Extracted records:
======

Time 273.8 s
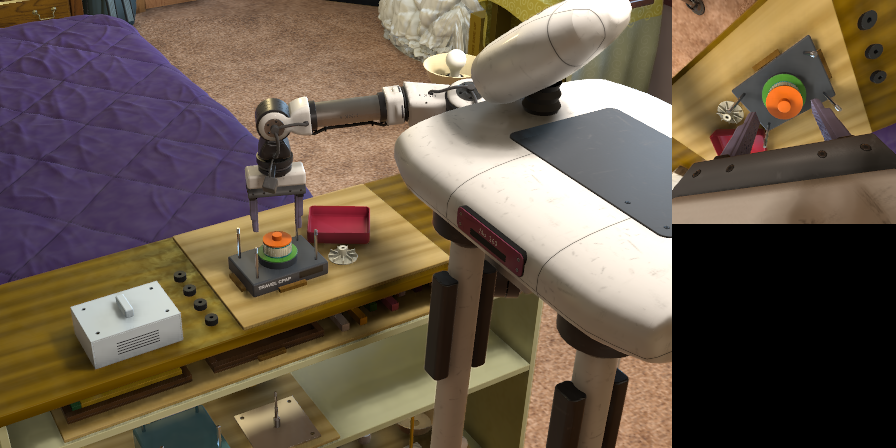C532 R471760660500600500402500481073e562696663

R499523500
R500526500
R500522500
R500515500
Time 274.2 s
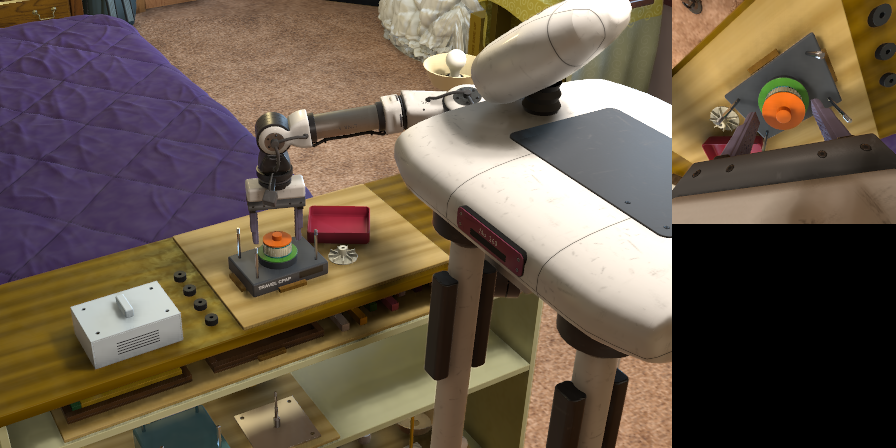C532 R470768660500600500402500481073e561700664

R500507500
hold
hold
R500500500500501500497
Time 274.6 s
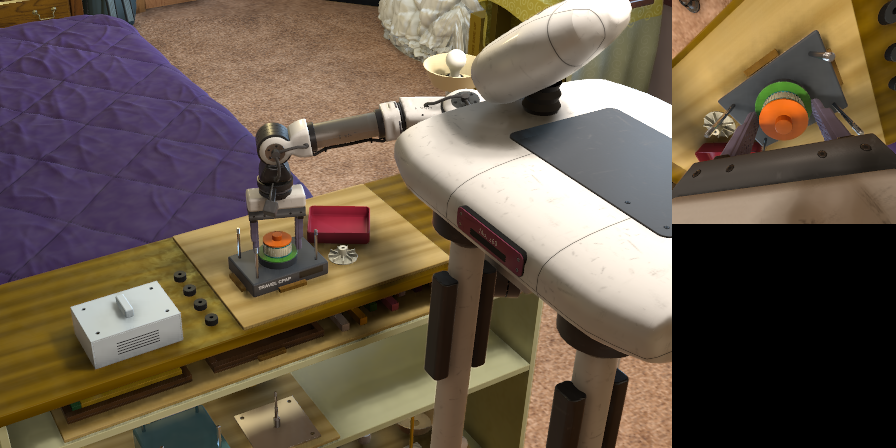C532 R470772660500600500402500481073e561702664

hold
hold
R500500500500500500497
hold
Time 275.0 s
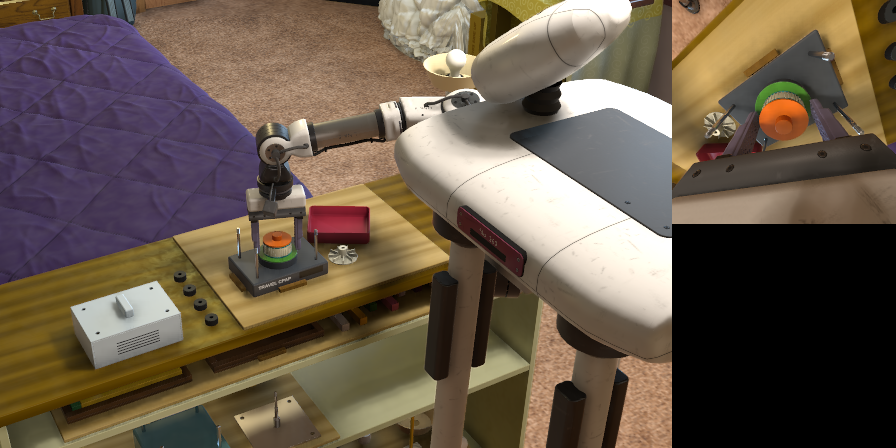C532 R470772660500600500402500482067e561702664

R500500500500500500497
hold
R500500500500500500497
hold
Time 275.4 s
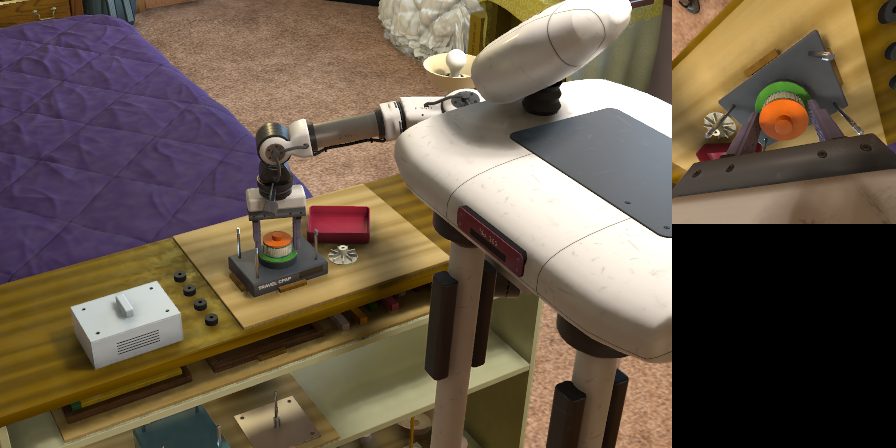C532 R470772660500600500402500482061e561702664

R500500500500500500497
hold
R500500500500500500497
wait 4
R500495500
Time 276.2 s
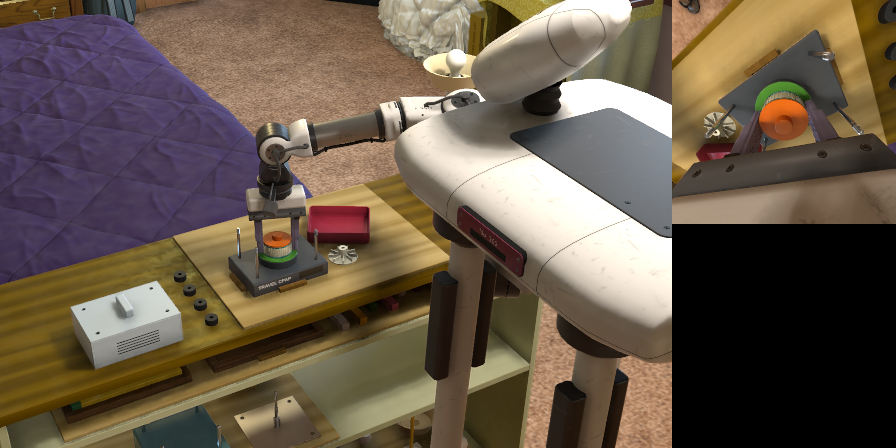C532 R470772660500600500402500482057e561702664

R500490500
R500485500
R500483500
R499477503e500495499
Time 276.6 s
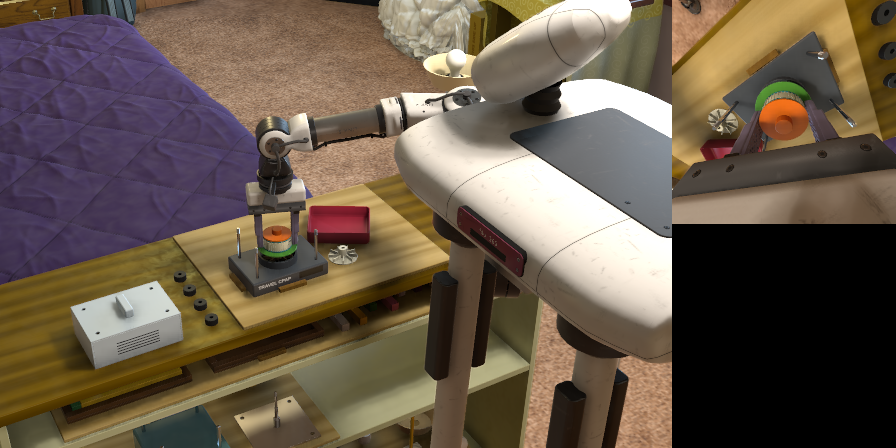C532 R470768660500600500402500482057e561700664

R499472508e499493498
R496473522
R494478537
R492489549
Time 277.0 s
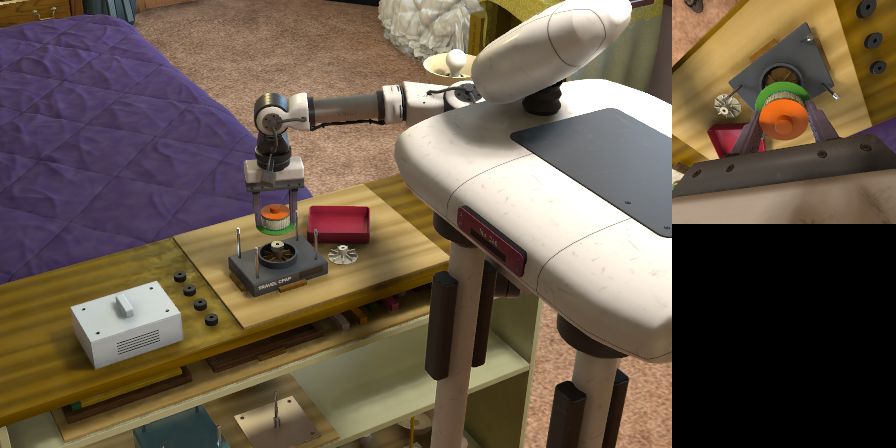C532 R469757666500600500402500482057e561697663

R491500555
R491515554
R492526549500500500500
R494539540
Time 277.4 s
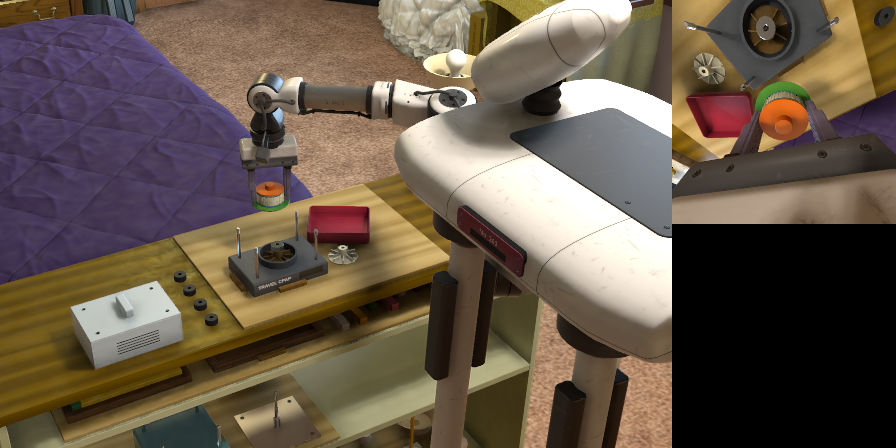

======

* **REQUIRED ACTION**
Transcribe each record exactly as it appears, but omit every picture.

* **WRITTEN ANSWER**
Time 273.8 s
C532 R471760660500600500402500481073e562696663

R499523500
R500526500
R500522500
R500515500
Time 274.2 s
C532 R470768660500600500402500481073e561700664

R500507500
hold
hold
R500500500500501500497
Time 274.6 s
C532 R470772660500600500402500481073e561702664

hold
hold
R500500500500500500497
hold
Time 275.0 s
C532 R470772660500600500402500482067e561702664

R500500500500500500497
hold
R500500500500500500497
hold
Time 275.4 s
C532 R470772660500600500402500482061e561702664

R500500500500500500497
hold
R500500500500500500497
wait 4
R500495500
Time 276.2 s
C532 R470772660500600500402500482057e561702664

R500490500
R500485500
R500483500
R499477503e500495499
Time 276.6 s
C532 R470768660500600500402500482057e561700664

R499472508e499493498
R496473522
R494478537
R492489549
Time 277.0 s
C532 R469757666500600500402500482057e561697663

R491500555
R491515554
R492526549500500500500
R494539540
Time 277.4 s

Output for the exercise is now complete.